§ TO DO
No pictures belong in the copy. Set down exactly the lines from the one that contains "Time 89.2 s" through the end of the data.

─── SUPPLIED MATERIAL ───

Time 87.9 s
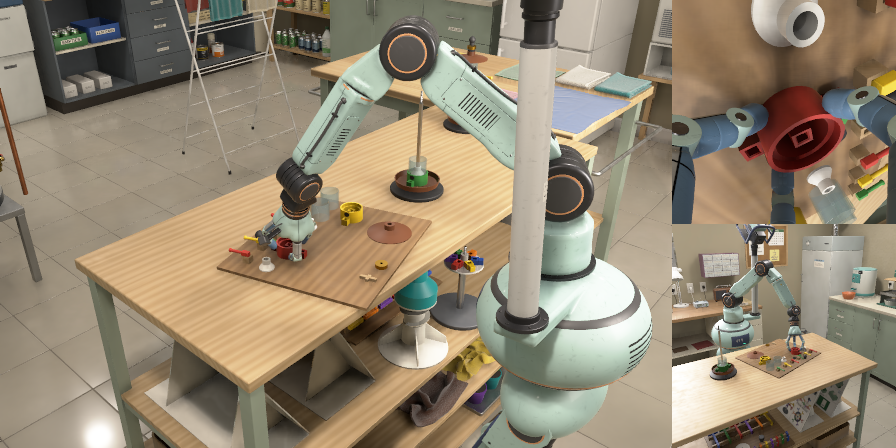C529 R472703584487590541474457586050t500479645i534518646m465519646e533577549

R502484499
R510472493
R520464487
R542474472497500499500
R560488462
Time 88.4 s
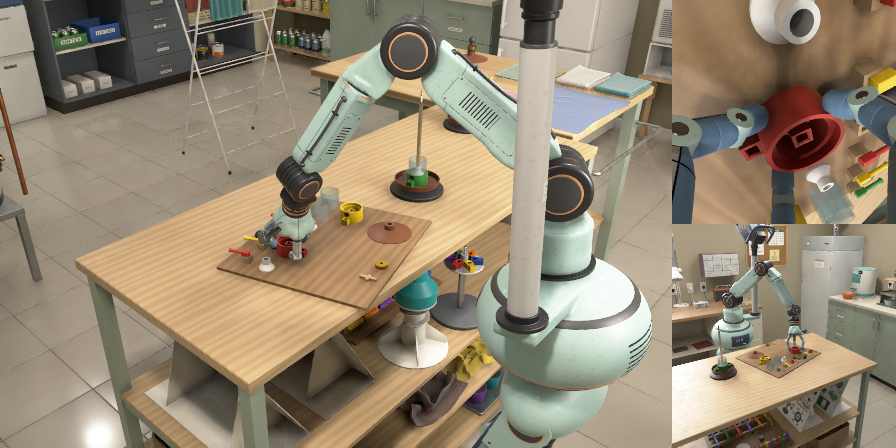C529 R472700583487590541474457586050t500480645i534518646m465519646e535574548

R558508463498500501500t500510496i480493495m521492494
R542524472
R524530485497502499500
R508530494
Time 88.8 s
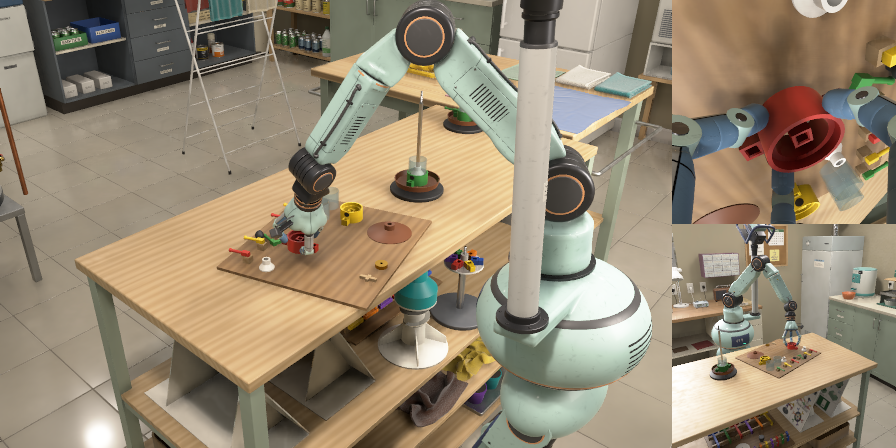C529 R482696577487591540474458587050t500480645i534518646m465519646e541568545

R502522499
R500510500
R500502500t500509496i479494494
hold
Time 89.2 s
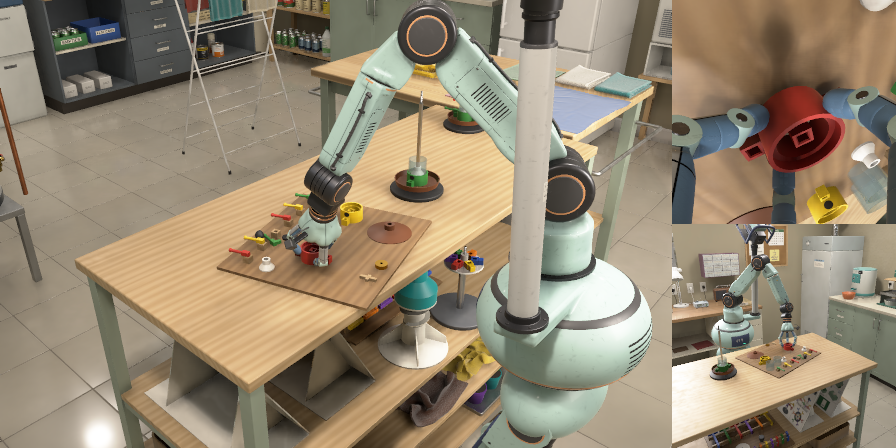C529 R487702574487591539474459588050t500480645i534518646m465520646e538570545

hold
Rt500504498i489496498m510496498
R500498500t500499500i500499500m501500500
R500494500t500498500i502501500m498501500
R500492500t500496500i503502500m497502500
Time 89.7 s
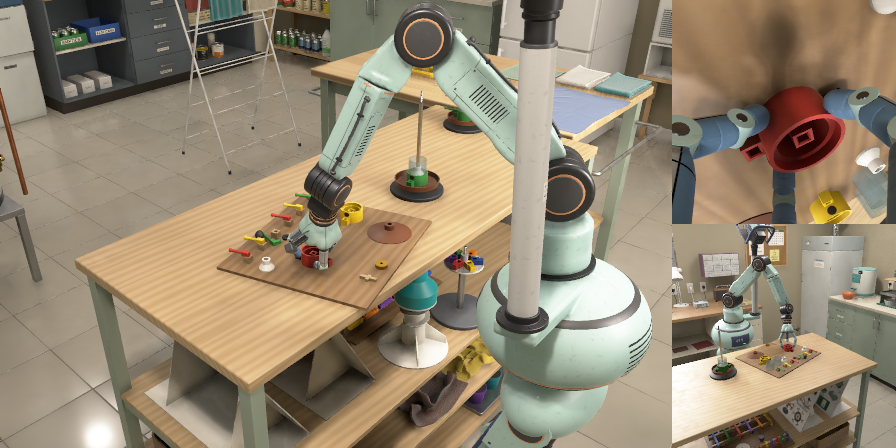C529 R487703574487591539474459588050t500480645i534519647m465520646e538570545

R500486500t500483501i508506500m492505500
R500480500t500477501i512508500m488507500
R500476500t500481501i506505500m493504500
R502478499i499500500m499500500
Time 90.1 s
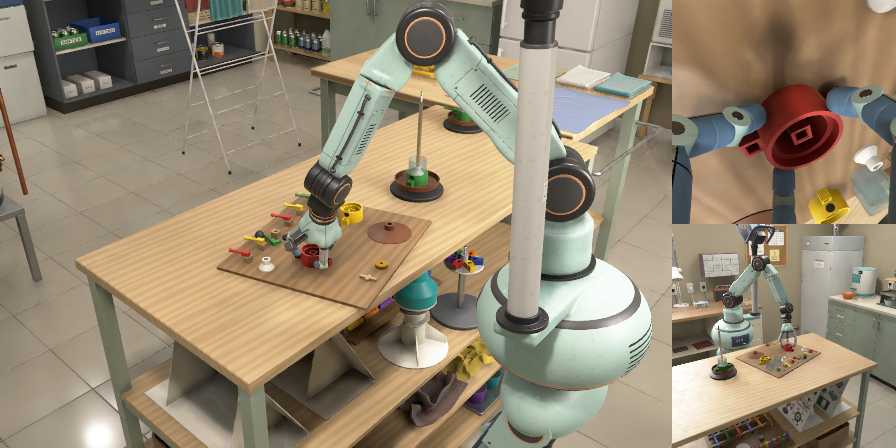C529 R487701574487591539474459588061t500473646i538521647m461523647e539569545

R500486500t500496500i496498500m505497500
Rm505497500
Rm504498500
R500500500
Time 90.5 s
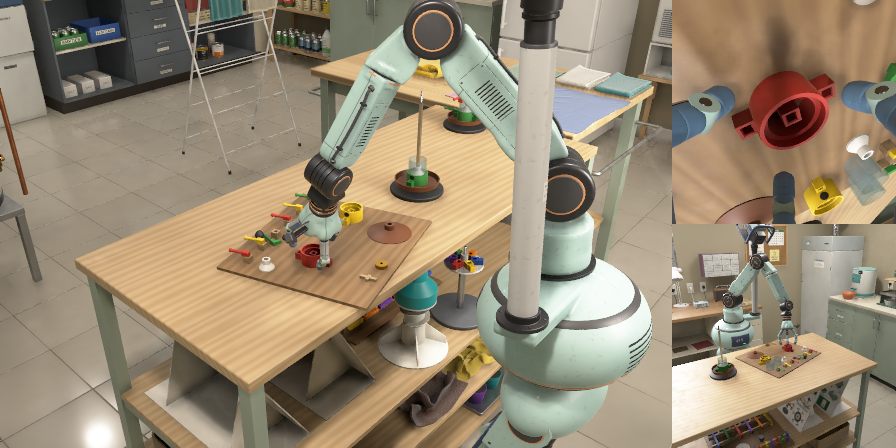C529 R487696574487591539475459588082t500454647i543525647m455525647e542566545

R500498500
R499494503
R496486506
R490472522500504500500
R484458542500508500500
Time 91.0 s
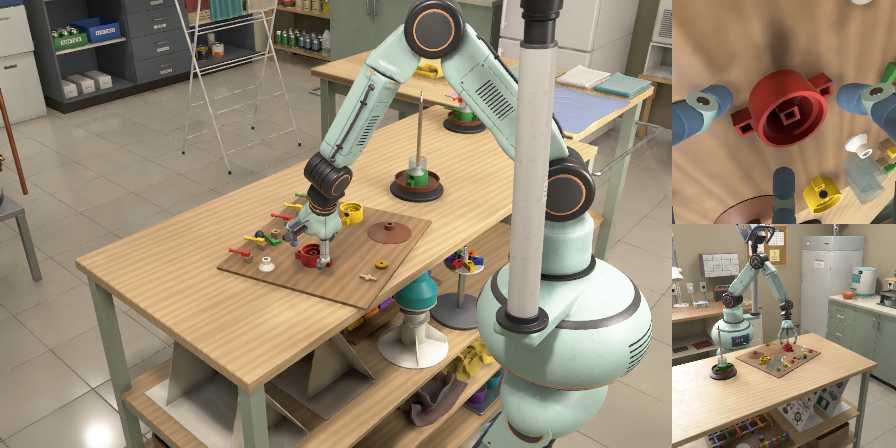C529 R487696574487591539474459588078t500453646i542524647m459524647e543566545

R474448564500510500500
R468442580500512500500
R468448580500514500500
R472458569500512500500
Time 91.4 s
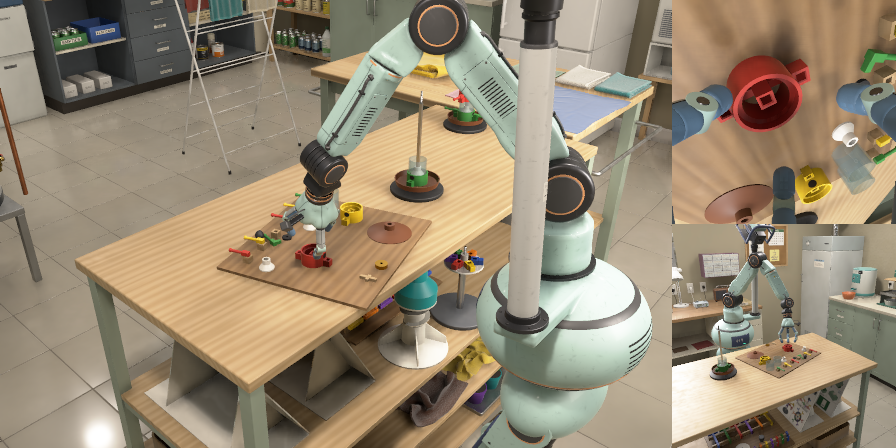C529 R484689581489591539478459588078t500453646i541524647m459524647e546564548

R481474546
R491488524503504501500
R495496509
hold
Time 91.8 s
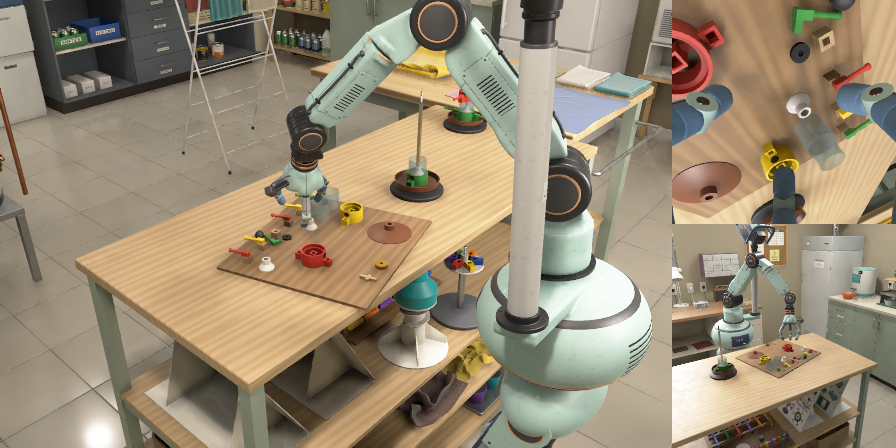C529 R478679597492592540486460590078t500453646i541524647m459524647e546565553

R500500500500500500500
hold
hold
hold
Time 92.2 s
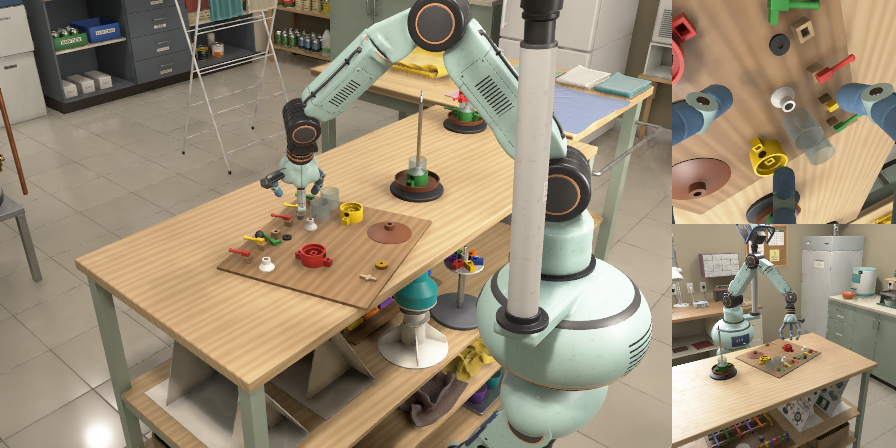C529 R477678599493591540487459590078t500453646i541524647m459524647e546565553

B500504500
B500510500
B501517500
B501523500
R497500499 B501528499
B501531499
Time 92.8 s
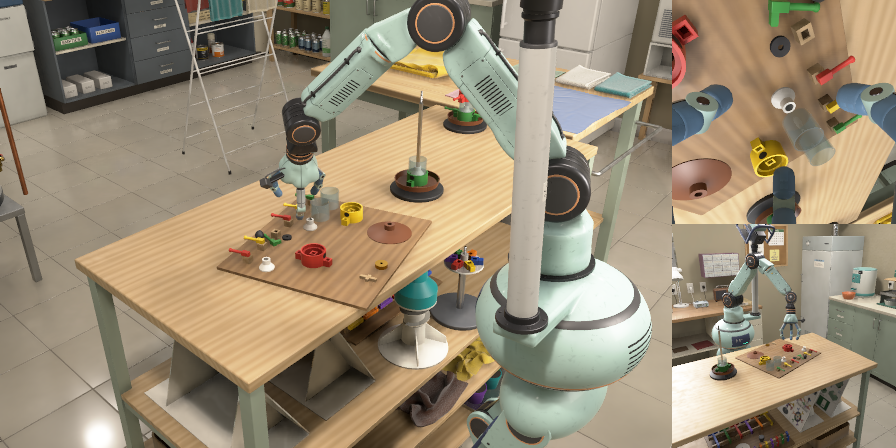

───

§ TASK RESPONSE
Time 89.2 s
C529 R487702574487591539474459588050t500480645i534518646m465520646e538570545

hold
Rt500504498i489496498m510496498
R500498500t500499500i500499500m501500500
R500494500t500498500i502501500m498501500
R500492500t500496500i503502500m497502500
Time 89.7 s
C529 R487703574487591539474459588050t500480645i534519647m465520646e538570545

R500486500t500483501i508506500m492505500
R500480500t500477501i512508500m488507500
R500476500t500481501i506505500m493504500
R502478499i499500500m499500500
Time 90.1 s
C529 R487701574487591539474459588061t500473646i538521647m461523647e539569545

R500486500t500496500i496498500m505497500
Rm505497500
Rm504498500
R500500500
Time 90.5 s
C529 R487696574487591539475459588082t500454647i543525647m455525647e542566545

R500498500
R499494503
R496486506
R490472522500504500500
R484458542500508500500
Time 91.0 s
C529 R487696574487591539474459588078t500453646i542524647m459524647e543566545

R474448564500510500500
R468442580500512500500
R468448580500514500500
R472458569500512500500
Time 91.4 s
C529 R484689581489591539478459588078t500453646i541524647m459524647e546564548

R481474546
R491488524503504501500
R495496509
hold
Time 91.8 s
C529 R478679597492592540486460590078t500453646i541524647m459524647e546565553

R500500500500500500500
hold
hold
hold
Time 92.2 s
C529 R477678599493591540487459590078t500453646i541524647m459524647e546565553

B500504500
B500510500
B501517500
B501523500
R497500499 B501528499
B501531499
Time 92.8 s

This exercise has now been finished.